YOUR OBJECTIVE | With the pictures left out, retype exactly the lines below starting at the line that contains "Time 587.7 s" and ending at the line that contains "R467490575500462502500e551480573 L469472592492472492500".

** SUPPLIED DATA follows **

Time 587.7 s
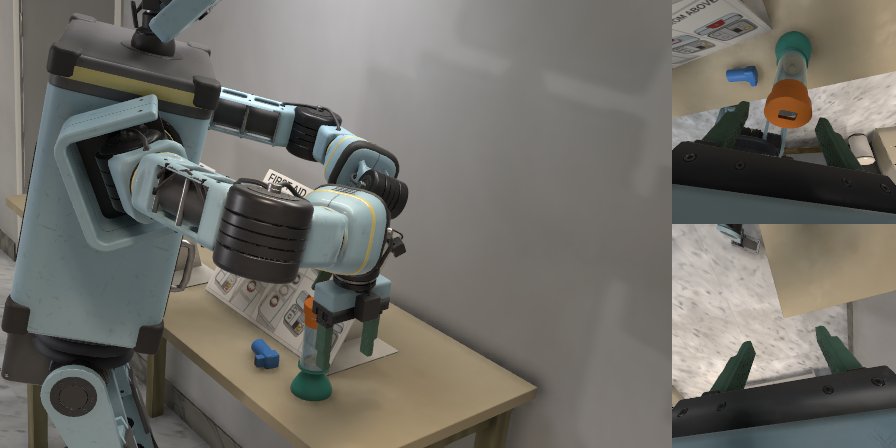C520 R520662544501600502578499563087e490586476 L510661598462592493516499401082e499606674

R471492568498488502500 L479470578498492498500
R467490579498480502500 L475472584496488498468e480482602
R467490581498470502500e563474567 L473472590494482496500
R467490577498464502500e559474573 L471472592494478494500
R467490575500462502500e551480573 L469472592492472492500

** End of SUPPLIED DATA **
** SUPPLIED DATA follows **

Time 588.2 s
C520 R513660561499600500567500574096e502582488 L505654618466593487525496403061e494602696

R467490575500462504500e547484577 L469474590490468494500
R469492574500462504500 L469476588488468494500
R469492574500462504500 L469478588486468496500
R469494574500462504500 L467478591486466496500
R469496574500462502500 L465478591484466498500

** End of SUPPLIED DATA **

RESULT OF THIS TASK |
Time 587.7 s
C520 R520662544501600502578499563087e490586476 L510661598462592493516499401082e499606674

R471492568498488502500 L479470578498492498500
R467490579498480502500 L475472584496488498468e480482602
R467490581498470502500e563474567 L473472590494482496500
R467490577498464502500e559474573 L471472592494478494500
R467490575500462502500e551480573 L469472592492472492500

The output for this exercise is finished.